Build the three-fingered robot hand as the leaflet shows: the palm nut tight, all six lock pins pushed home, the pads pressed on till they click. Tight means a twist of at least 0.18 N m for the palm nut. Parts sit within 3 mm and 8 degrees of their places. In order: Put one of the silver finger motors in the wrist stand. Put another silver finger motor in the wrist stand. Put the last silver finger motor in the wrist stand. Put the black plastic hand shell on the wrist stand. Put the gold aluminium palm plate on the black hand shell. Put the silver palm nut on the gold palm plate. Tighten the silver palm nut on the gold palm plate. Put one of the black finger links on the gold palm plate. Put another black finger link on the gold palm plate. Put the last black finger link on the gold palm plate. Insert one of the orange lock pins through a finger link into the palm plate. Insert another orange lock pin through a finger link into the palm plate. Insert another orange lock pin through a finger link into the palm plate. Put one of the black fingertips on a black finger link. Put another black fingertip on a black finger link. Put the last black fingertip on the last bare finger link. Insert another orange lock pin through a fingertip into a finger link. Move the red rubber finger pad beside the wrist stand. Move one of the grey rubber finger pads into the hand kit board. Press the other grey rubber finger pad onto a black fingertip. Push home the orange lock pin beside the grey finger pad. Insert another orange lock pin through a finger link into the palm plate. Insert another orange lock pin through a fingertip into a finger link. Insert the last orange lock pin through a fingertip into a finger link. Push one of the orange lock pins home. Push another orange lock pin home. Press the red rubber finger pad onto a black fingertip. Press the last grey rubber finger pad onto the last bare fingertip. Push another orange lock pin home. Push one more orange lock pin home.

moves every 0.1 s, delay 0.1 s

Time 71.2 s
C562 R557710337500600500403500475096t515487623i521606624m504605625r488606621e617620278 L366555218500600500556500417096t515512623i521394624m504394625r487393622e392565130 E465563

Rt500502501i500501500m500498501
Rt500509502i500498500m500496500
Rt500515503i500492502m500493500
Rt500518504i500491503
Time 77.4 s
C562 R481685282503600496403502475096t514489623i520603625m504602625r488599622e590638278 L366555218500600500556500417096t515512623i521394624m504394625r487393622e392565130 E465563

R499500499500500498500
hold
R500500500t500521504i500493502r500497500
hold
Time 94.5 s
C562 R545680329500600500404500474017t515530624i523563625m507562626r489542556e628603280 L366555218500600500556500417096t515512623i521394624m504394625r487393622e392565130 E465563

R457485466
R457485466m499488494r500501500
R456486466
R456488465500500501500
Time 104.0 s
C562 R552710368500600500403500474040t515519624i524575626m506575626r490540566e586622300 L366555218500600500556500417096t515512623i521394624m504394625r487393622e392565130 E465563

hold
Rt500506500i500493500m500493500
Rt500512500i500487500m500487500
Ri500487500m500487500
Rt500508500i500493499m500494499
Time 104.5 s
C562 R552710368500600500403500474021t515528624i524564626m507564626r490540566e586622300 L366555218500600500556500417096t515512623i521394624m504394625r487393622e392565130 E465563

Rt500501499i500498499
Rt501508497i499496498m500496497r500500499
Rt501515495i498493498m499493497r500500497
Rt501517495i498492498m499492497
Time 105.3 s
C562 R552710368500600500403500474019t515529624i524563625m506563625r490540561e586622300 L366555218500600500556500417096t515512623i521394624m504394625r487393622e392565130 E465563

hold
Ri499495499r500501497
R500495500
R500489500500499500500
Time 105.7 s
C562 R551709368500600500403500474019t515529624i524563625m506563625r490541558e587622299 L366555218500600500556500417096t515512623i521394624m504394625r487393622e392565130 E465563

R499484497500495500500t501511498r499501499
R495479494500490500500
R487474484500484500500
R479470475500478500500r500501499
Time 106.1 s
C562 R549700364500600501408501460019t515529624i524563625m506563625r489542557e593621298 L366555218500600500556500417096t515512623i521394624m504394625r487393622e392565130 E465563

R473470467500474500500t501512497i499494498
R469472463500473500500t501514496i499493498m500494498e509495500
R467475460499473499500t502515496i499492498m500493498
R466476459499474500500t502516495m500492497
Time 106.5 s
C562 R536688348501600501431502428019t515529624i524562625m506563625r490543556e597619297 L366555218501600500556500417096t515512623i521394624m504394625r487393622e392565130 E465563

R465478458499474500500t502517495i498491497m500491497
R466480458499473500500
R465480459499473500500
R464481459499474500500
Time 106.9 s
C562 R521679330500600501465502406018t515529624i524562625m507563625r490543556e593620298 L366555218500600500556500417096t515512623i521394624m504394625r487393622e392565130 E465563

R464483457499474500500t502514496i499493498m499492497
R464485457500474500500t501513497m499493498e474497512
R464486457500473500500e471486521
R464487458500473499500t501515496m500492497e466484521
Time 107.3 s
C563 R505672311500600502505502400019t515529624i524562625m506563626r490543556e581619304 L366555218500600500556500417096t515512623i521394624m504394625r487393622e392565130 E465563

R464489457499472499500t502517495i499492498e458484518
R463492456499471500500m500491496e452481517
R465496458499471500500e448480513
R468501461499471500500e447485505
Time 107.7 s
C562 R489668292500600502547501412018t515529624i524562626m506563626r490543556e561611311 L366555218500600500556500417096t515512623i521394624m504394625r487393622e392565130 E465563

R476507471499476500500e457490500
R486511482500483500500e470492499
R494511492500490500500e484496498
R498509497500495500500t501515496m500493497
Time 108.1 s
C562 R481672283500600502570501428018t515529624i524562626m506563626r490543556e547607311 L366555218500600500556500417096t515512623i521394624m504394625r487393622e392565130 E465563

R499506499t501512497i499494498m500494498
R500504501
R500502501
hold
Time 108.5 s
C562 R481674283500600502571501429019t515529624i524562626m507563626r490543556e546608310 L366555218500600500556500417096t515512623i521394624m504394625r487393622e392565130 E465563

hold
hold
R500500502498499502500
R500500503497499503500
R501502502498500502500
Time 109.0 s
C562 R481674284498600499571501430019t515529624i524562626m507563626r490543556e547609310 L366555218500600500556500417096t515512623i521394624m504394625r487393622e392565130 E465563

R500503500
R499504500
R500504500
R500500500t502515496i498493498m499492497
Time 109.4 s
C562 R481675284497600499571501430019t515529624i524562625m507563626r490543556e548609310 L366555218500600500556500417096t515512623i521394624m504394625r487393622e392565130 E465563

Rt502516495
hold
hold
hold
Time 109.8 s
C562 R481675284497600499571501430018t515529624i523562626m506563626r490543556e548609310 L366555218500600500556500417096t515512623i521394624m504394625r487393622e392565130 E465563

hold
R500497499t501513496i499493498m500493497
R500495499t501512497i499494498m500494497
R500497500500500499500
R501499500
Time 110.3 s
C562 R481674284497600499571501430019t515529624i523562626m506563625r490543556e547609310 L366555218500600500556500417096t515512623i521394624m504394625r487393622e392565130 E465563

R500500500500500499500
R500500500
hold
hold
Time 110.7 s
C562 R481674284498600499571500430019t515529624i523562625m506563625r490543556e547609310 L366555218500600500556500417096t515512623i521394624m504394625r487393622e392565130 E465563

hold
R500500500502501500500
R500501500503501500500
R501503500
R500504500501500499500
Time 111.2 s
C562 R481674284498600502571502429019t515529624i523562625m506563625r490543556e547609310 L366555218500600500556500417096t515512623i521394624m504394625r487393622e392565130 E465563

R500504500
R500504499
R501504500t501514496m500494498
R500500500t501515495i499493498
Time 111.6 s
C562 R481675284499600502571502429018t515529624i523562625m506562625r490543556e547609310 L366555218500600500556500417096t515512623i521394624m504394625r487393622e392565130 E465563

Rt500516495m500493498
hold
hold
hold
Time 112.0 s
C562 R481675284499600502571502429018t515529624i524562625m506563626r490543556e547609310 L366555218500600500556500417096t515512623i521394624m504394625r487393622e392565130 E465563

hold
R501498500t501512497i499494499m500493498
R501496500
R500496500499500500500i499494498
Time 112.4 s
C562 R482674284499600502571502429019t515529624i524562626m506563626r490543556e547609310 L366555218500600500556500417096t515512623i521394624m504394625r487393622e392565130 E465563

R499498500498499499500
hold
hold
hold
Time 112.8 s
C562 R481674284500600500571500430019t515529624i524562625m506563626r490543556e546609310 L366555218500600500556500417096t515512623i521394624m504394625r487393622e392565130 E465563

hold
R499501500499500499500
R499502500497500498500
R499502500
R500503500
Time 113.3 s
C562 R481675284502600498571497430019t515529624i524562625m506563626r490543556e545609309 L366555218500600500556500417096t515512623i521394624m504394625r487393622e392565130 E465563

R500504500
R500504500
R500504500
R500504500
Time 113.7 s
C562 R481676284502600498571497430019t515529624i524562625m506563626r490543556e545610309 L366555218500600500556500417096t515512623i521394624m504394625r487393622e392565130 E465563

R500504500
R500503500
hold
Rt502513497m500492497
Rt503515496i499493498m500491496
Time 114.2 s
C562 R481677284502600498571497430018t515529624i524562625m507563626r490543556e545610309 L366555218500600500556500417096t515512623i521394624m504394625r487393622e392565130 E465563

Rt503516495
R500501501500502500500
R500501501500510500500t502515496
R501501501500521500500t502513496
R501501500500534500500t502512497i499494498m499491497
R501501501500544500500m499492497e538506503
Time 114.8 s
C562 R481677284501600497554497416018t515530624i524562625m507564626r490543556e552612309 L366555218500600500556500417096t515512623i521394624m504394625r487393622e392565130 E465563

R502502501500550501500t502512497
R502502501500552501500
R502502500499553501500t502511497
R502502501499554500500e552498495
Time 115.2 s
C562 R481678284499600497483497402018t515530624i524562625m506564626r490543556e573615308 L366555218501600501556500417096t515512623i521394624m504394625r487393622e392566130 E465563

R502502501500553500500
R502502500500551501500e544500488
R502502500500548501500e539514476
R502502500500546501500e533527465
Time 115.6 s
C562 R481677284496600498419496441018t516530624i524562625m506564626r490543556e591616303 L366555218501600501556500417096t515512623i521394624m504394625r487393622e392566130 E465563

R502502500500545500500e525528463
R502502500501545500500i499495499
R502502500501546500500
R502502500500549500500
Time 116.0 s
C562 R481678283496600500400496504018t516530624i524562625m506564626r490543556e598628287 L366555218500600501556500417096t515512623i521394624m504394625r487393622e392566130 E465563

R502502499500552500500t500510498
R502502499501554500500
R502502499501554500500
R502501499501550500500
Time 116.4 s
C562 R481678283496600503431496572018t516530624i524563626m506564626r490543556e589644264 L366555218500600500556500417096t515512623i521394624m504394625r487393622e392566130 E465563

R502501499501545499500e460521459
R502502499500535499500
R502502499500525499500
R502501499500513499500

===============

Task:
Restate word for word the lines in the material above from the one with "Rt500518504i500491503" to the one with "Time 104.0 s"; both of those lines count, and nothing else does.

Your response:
Rt500518504i500491503
Time 77.4 s
C562 R481685282503600496403502475096t514489623i520603625m504602625r488599622e590638278 L366555218500600500556500417096t515512623i521394624m504394625r487393622e392565130 E465563

R499500499500500498500
hold
R500500500t500521504i500493502r500497500
hold
Time 94.5 s
C562 R545680329500600500404500474017t515530624i523563625m507562626r489542556e628603280 L366555218500600500556500417096t515512623i521394624m504394625r487393622e392565130 E465563

R457485466
R457485466m499488494r500501500
R456486466
R456488465500500501500
Time 104.0 s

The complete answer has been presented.